Die Gründe für Unfruchtbarkeit

Dorothea Wunder hofft auf Weg weisende Resultate. Die Ärztin sieht jeden Tag in der Klinik, dass die kinderlosen Paare «wahnsinnig leiden». Gerade bei ausländischen Paaren könne die Belastung ins Unermessliche steigen: «Sie stehen zusätzlich zum persönlichen unter starkem kulturellen Druck, endlich ein Kind zu kriegen.» Grundsätzlich scheint es betroffene Frauen mehr mitzunehmen als ihre Männer. Ausser wenn die Kinderlosigkeit auf schlechte Qualität der Spermien zurückzuführen ist. «Männliche Unfruchtbarkeit wird gesellschaftlich – immer noch und fälschlicherweise – mit Impotenz gleichgesetzt.»

Im Allgemeinen geht davon aus, dass die Ursachen zu je 30 Prozent bei Mann und Frau liegen, das können etwa missgebildete Samenzellen, hochstehende Hoden, verschlossene Eileiter oder Gebärmutterschleimhaut, die ausserhalb der Gebärmutter wächst (=Endometriose), sein.
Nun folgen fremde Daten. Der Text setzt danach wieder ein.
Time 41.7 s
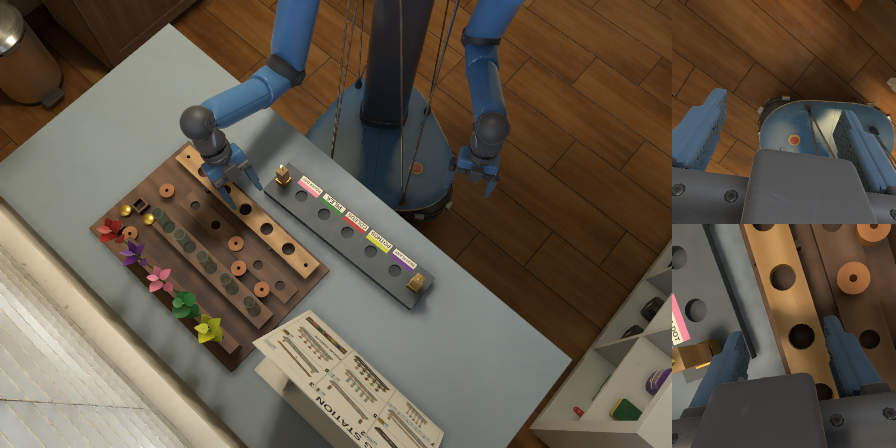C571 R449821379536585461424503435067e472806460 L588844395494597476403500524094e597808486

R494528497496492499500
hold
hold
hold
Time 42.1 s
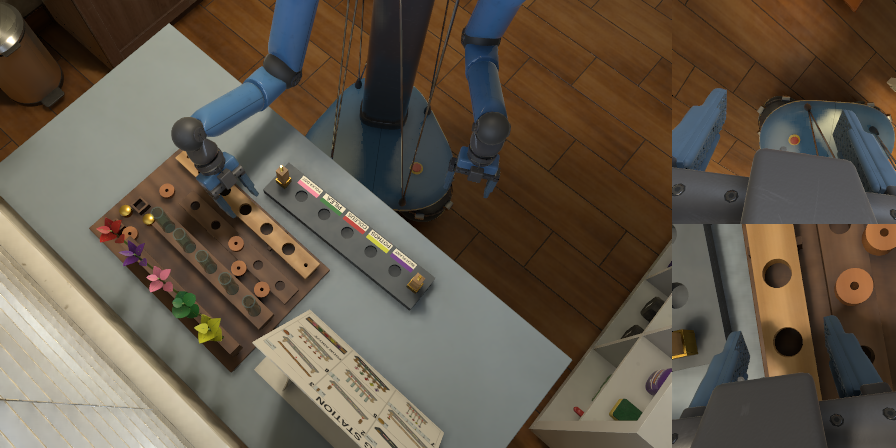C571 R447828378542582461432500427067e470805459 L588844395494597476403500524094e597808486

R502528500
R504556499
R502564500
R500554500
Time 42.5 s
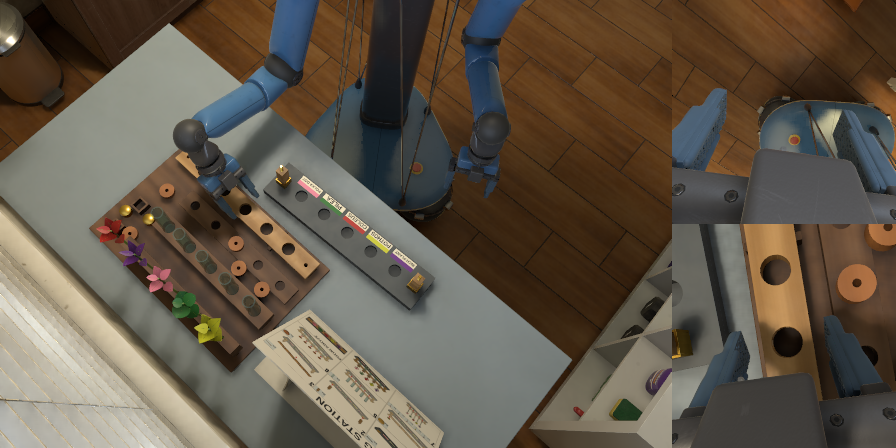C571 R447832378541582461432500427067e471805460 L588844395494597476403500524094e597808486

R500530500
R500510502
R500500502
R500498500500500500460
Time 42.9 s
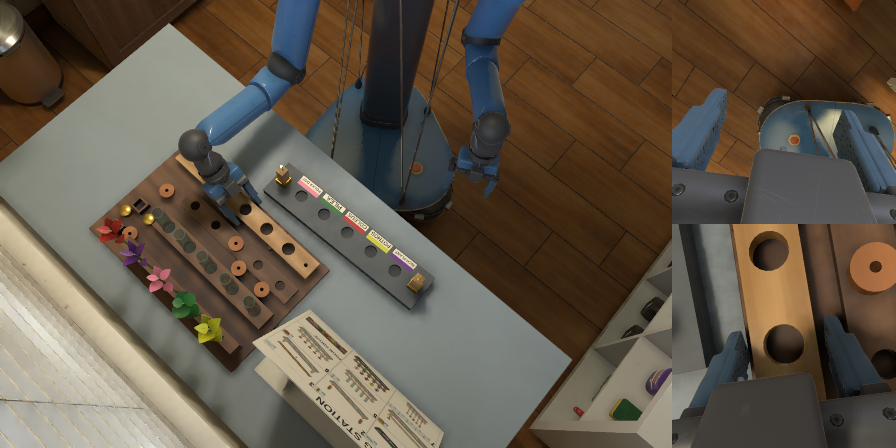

In 30 Prozent der Fällen sind sowohl bei Frau und Mann Faktoren für die Unfruchtbarkeit zu finden und in rund zehn Prozent sind keine organischen Ursachen nachweisbar. Hier kann nur Psychologie helfen. Oder ein Wunder.

Weiterführende Informationen

Insemination/ Invitro-Fertilisation

bj. Eine Insemination wird oft durchgeführt, wenn die Ursache der Unfruchtbarkeit bei den Samenzellen liegt. Entweder sind Anzahl und Beweglichkeit eingeschränkt oder sie sind verformt. Über einen dünnen Schlauch werden die Spermien beim Eisprung direkt in die Gebärmutter eingeleitet. Eine Invitro-Fertilisation kommt in Frage wenn zum Beispiel die Eileiter irreparabel geschädigt sind oder eine schwere Endometriose vorliegt. Mit Hormonen werden die Eierstöcke zur Eizellproduktion angeregt. Mit Hilfe des Scheidenultraschalls werden die Eizellen abgesaugt und die Befruchtung erfolgt ausserhalb des Mutterleibes: Alle Eizellen werden in einer Glasschale mit den Samenzellen zusammengebracht und zwei Embryonen im Vier- bis Achtzellstadium mittels feinem Katheter in die Gebärmutter injiziert.